That's harder to pull off now. The big news in the world these last two weeks has been the latest mass shooting at a school - another horror show, with the usual reactions in the wake... But a twist - this time the survivors of the attack immediately took to the streets and TV camera and their social media accounts to demand gun control. They've been driving the conversation - they are putting the NRA defenders on their heels a bit. Publicly, I guess you could say: Marco Rubio might look like he's about to cry when he's on stage, but we all know he can comfort himself by counting the 0's on his NRA campaign contributions. The subject is a hard one to say anything new about - there's no real mystery about how to address the problem: gun control. The usual sensible, limited responses - ban assault rifles and military gear; longer waiting periods, stronger background checks, closing loopholes for buying guns, imposing more national laws, so you can't buy a gun off the shelf in one state and drive to the next state to gun down some teenagers. And most of this is very popular, and would pass easily, if it were put to a referendum (and everyone voted.) But that isn't the problem - the problem is that the Republicans control the legislature (and presidency, though that's not where this can be solved), and they are on board all the way with the NRA. And well compensated for it.

It's another instance of the failure of democracy in this country - the public supports gun control, like they support public health insurance - but that will never pass. Or - it will not pass until Democrats control the legislatures again. People skirt around the fact, talk bout "politicians" or "congress" as though the reason nothing gets done is that no legislators support gun control - but that is not true. This is a partisan problem. This problem is caused by the Republican party. Democrats would pass something - by the time they were done, it would be watered down and ineffective, but it would be something, it would save couple thousand lives a year, and Republicans would run against it because it didn't go far enough (pure shamelessness is part of their MO) - but it would pass. But nothing will pass with Republican votes.

So vote. Voting is the key. Voting, voting, voting. Voting and money - the other thing that might move the GOP is if you can get at the source of their cash.
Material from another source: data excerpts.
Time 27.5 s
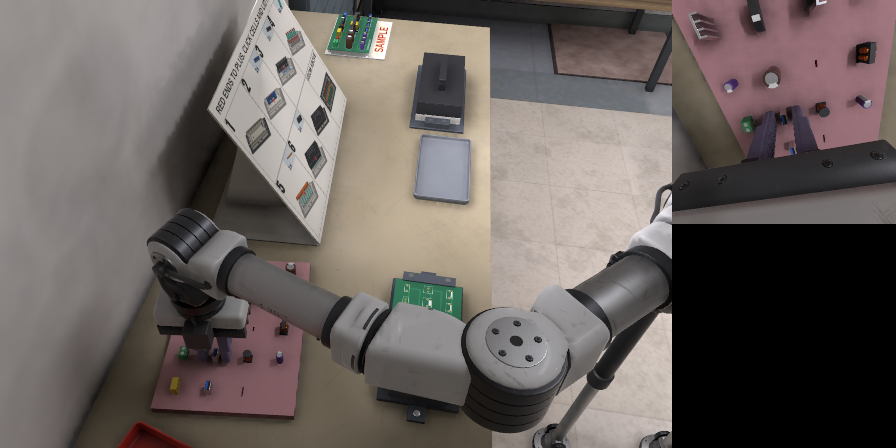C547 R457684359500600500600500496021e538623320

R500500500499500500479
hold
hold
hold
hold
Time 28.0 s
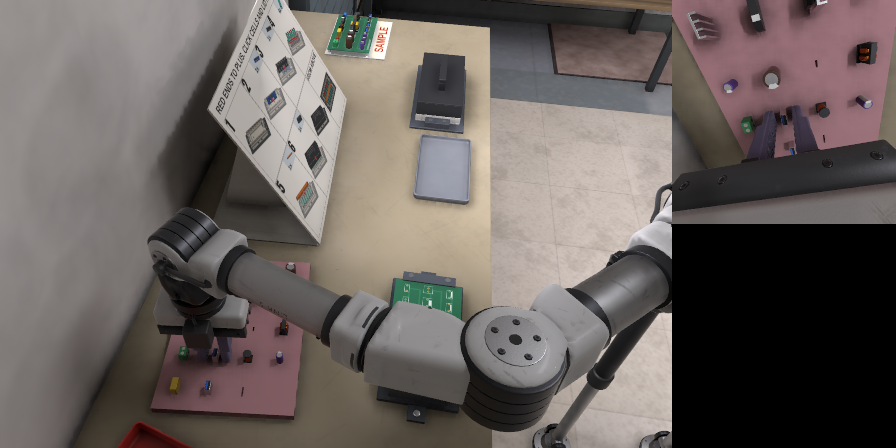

The NRA is starting to see sponsors withdrawing - if their money starts to dry up, their contributions might - cut off the cash cows and you can see change. we'll see.

Meanwhile - the NRA and their patsies (including the dumfounded dipshit in the white house) run through a bewildering array of bullshit to steer the conversation into a ditch. Arming teachers? I was flipping through channels on TV last night, and on PBS, some lady was explaining how it might work - I didn't stay long enough to see what side she was on, but it doesn't matter. People are discussing arming teachers as a response to classroom shootings - am I hallucinating? Part of it is clearly just meant to muddy the waters - get people arguing about arming teachers, or compare gun control to deporting illegal immigrants or something and the debate disintegrates into nonsense and trivia and nothing happens.... But you also see price tags: 14 million dollars per school district to buy guns? You don't think the gun lobby sees that and starts drooling?

Argument is pointless. There is no reason to argue with people who would suggest something like arming teachers. There is no point arguing with people who whines about kids eating tide pods, so how can they understand gun control? or who equate voting with mass murder (they support background checks for guns, if you'll support stronger ID laws for voting!) Or who think the answer to gun violence in schools is more prayer or banning baggy pants. Or just arguing ith people who claim that gun control is a terrible attack inindividual freedom, so propose turning the country into a police state to protect us from all those unregulated guns. It's madness. Fuck them all.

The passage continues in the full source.